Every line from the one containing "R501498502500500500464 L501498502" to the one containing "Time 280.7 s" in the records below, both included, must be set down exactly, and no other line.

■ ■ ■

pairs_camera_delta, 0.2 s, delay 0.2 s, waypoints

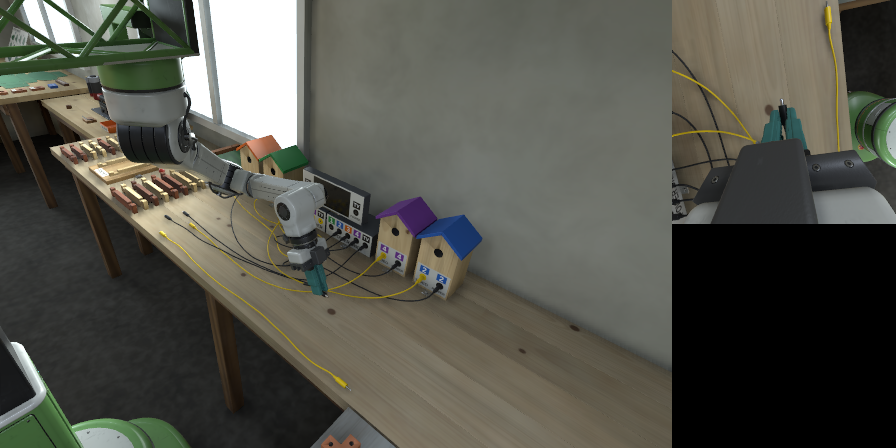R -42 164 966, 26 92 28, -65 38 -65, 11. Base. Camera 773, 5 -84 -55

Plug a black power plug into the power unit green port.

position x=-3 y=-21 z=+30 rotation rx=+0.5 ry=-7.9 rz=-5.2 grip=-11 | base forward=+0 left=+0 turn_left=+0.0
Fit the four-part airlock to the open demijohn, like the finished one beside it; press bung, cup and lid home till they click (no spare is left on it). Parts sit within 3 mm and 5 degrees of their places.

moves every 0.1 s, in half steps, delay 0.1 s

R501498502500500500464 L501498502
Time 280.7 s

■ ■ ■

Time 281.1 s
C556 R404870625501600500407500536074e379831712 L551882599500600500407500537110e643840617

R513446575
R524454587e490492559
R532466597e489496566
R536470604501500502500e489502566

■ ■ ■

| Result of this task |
R501498502500500500464 L501498502
Time 280.7 s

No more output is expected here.